By Aldo Guerrero – Fair.org
Louisiana Gov. Bobby Jindal is still spreading the myth of Muslim “no-go zones” in Europe–and even claiming that they will come to the United States (CNN,1/21/15). Declared Jindal in a London speech:
In the West, non-assimilationist Muslims establish enclaves and carry out as much of Sharia law as they can without regard for the laws of the democratic countries which provided them a new home.
When CNN International correspondent Max Foster challenged Jindal to name an actual “no-go zone,” Jindal offered this non-answer: “I think your viewers know absolutely there are places where the police are less likely to go.”
In response, human rights attorney Arsalan Iftikhar (aka “The Muslim Guy“) opined on MSNBC(1/19/15):
I think Governor Jindal is protesting a bit too much.

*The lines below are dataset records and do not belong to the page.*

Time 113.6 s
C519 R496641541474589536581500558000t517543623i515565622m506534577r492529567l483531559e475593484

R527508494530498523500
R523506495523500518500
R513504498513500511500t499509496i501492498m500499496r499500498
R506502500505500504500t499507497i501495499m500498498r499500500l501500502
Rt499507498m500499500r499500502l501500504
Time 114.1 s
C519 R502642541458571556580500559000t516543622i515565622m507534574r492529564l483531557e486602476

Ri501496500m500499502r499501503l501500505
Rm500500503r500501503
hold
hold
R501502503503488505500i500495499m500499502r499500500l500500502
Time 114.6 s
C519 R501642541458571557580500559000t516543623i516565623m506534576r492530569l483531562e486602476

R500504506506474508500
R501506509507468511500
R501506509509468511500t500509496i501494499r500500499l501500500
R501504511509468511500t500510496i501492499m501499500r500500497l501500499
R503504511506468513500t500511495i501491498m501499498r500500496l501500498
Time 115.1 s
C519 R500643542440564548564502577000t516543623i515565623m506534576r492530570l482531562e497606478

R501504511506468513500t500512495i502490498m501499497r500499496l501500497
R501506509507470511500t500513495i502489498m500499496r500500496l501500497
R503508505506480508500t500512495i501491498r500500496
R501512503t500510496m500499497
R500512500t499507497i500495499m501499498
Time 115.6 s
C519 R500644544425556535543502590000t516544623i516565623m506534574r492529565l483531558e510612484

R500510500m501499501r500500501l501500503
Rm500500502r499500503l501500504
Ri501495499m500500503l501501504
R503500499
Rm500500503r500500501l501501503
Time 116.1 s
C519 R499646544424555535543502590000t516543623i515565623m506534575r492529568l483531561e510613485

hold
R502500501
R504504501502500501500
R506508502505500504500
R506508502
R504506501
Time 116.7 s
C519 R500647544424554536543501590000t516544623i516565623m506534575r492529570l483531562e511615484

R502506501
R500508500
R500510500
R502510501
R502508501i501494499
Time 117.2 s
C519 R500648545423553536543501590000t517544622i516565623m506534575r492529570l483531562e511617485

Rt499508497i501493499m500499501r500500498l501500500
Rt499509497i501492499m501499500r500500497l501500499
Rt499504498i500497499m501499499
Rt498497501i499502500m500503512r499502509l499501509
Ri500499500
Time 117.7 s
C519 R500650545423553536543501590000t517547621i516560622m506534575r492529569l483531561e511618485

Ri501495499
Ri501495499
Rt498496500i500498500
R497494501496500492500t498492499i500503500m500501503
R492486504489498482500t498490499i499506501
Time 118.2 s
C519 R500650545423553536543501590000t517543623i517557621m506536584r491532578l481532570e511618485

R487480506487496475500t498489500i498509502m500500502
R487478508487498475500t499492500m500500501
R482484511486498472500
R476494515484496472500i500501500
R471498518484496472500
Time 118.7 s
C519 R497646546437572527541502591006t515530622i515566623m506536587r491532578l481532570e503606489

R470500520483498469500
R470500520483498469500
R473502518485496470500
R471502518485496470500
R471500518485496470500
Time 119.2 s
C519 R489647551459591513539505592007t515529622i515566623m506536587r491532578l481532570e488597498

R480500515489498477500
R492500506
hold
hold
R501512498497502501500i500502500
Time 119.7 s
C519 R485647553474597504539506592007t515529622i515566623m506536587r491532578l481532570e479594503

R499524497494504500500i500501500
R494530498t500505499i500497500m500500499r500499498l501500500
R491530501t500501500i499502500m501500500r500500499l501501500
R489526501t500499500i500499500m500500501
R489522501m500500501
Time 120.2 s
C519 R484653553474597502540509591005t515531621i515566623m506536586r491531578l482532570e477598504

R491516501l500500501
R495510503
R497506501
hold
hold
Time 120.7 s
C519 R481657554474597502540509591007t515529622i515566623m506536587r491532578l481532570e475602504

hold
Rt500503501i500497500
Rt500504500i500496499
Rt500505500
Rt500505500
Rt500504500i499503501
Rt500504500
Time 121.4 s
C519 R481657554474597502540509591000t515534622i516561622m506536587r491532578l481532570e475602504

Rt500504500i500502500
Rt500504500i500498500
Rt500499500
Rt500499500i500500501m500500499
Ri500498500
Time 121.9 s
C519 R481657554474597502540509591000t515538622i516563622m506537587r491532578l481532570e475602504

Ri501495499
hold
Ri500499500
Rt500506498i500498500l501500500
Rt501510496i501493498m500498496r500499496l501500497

He might be trying to scrub some of the brown off of his skin as he runs to the right in a Republican presidential exploratory bid.
This statement prompted MSNBC to ban Iftikhar from the network deeming his comments “offensive” and “unacceptable” (Mediaite, 1/20/15).
But Iftikhar was merely suggesting that there is prejudice based on skin color in our political culture–hardly a far-fetched claim–and that non-white politicians like Jindal may tend to bash other minorities (in this case, Muslims) in order to avoid the consequences of this prejudice. (Iftikhar’s use of the skin-scrubbing metaphor indicates that he finds this a futile endeavor.)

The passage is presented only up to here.